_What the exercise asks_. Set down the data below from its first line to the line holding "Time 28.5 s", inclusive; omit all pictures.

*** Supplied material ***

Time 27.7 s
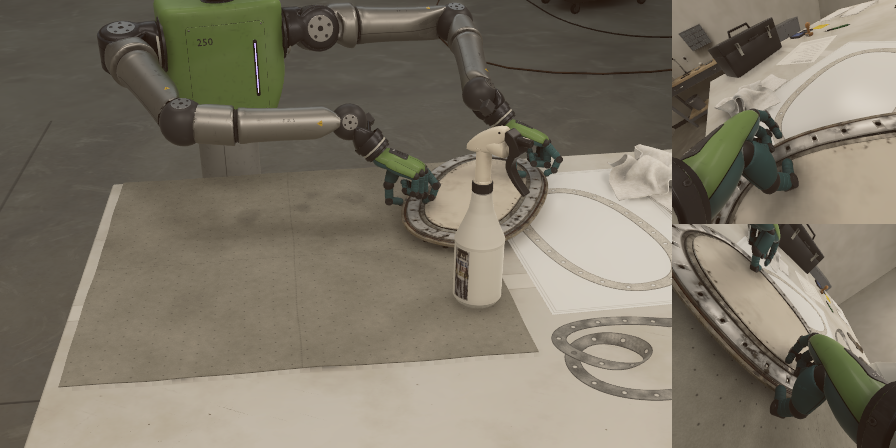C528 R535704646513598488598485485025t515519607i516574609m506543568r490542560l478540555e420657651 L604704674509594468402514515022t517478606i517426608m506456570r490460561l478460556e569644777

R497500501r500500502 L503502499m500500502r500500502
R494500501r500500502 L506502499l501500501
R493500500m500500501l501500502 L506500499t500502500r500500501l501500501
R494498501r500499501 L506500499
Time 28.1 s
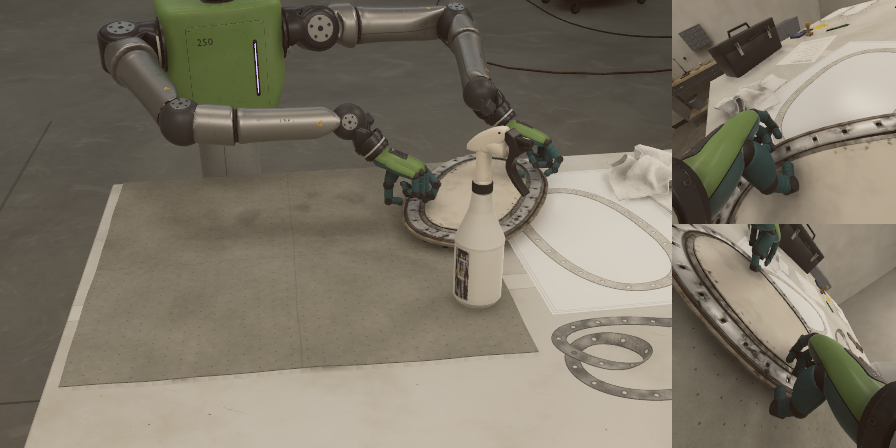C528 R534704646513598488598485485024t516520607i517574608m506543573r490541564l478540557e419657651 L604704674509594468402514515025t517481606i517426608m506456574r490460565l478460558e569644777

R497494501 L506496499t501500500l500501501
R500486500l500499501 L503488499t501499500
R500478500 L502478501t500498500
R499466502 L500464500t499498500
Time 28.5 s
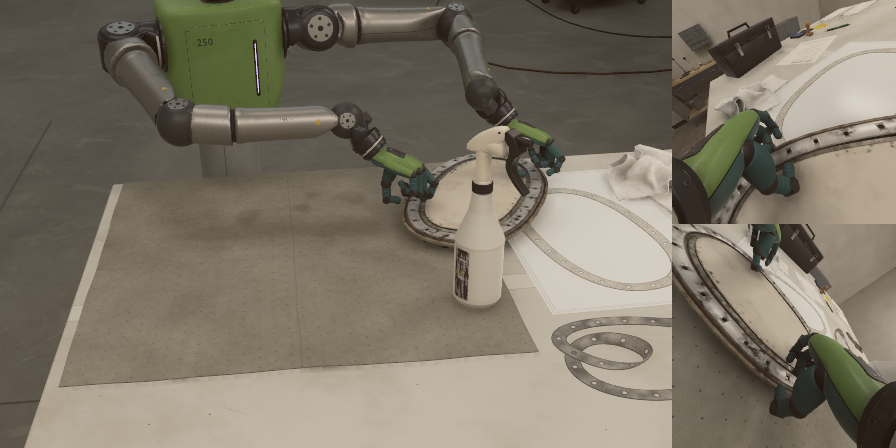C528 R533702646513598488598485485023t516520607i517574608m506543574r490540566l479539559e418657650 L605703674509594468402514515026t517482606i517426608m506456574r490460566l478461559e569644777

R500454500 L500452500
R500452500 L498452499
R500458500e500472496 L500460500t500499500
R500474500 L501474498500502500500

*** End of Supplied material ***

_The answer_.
Time 27.7 s
C528 R535704646513598488598485485025t515519607i516574609m506543568r490542560l478540555e420657651 L604704674509594468402514515022t517478606i517426608m506456570r490460561l478460556e569644777

R497500501r500500502 L503502499m500500502r500500502
R494500501r500500502 L506502499l501500501
R493500500m500500501l501500502 L506500499t500502500r500500501l501500501
R494498501r500499501 L506500499
Time 28.1 s
C528 R534704646513598488598485485024t516520607i517574608m506543573r490541564l478540557e419657651 L604704674509594468402514515025t517481606i517426608m506456574r490460565l478460558e569644777

R497494501 L506496499t501500500l500501501
R500486500l500499501 L503488499t501499500
R500478500 L502478501t500498500
R499466502 L500464500t499498500
Time 28.5 s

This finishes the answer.